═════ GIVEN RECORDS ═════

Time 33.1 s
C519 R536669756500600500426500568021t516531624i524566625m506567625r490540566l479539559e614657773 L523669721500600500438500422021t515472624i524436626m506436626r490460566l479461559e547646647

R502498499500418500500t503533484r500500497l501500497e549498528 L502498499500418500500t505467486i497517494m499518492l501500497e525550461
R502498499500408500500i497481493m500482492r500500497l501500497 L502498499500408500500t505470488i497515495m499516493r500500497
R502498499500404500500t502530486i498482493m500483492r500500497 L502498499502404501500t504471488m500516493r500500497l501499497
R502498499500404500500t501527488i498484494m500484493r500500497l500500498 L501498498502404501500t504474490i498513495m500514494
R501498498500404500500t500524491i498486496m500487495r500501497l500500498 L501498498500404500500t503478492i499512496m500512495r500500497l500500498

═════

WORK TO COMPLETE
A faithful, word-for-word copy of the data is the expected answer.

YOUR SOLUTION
Time 33.1 s
C519 R536669756500600500426500568021t516531624i524566625m506567625r490540566l479539559e614657773 L523669721500600500438500422021t515472624i524436626m506436626r490460566l479461559e547646647

R502498499500418500500t503533484r500500497l501500497e549498528 L502498499500418500500t505467486i497517494m499518492l501500497e525550461
R502498499500408500500i497481493m500482492r500500497l501500497 L502498499500408500500t505470488i497515495m499516493r500500497
R502498499500404500500t502530486i498482493m500483492r500500497 L502498499502404501500t504471488m500516493r500500497l501499497
R502498499500404500500t501527488i498484494m500484493r500500497l500500498 L501498498502404501500t504474490i498513495m500514494
R501498498500404500500t500524491i498486496m500487495r500501497l500500498 L501498498500404500500t503478492i499512496m500512495r500500497l500500498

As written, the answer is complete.